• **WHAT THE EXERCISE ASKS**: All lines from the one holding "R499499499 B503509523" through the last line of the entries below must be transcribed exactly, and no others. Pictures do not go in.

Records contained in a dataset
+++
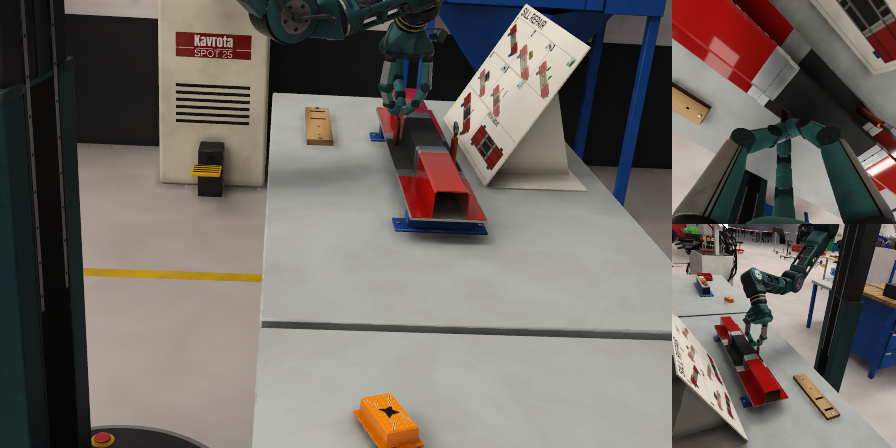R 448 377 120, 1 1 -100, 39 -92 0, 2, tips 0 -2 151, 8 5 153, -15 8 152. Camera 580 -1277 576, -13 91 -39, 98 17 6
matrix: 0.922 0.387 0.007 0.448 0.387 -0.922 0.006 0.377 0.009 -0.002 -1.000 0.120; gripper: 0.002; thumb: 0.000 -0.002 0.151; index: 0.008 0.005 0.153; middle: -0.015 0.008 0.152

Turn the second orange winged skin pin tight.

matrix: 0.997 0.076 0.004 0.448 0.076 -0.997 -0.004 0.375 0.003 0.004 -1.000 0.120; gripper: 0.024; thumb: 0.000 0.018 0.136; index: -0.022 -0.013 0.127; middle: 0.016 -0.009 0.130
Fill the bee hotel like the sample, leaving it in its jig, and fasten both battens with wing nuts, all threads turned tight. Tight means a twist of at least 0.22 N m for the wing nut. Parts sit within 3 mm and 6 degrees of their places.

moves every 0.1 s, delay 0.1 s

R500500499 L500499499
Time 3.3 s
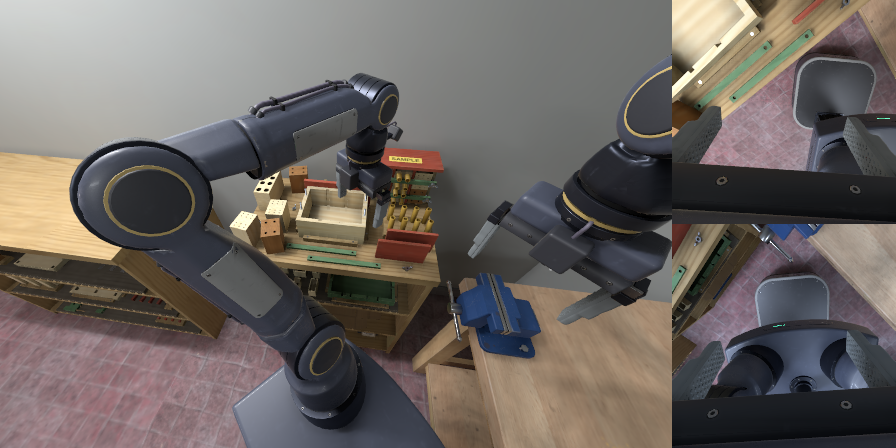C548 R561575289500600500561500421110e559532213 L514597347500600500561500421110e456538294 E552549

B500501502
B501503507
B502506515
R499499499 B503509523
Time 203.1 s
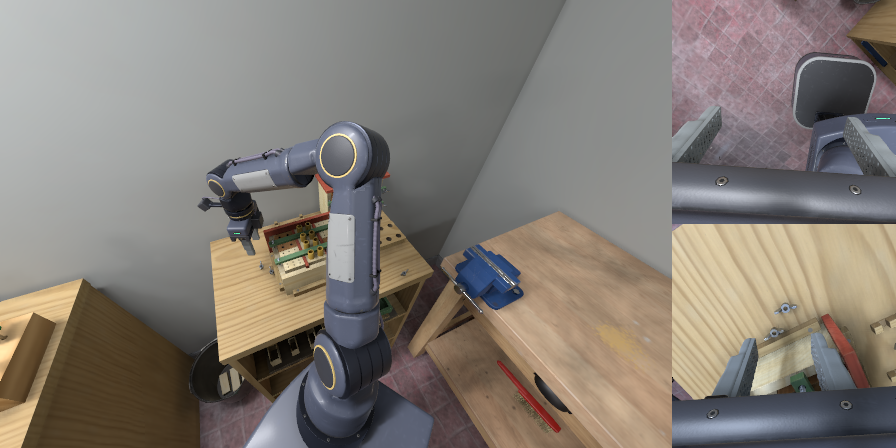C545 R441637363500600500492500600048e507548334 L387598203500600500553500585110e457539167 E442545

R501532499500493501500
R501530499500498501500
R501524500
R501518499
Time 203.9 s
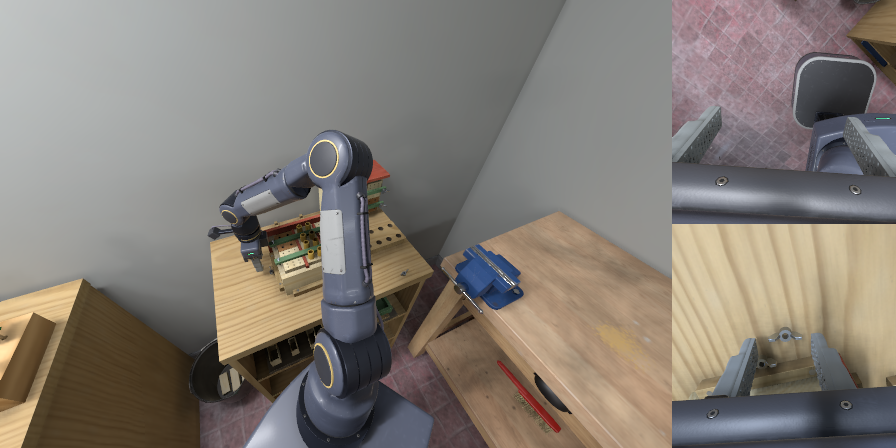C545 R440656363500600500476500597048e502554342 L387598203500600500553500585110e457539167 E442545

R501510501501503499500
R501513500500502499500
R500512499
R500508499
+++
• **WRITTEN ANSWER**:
R499499499 B503509523
Time 203.1 s
C545 R441637363500600500492500600048e507548334 L387598203500600500553500585110e457539167 E442545

R501532499500493501500
R501530499500498501500
R501524500
R501518499
Time 203.9 s
C545 R440656363500600500476500597048e502554342 L387598203500600500553500585110e457539167 E442545

R501510501501503499500
R501513500500502499500
R500512499
R500508499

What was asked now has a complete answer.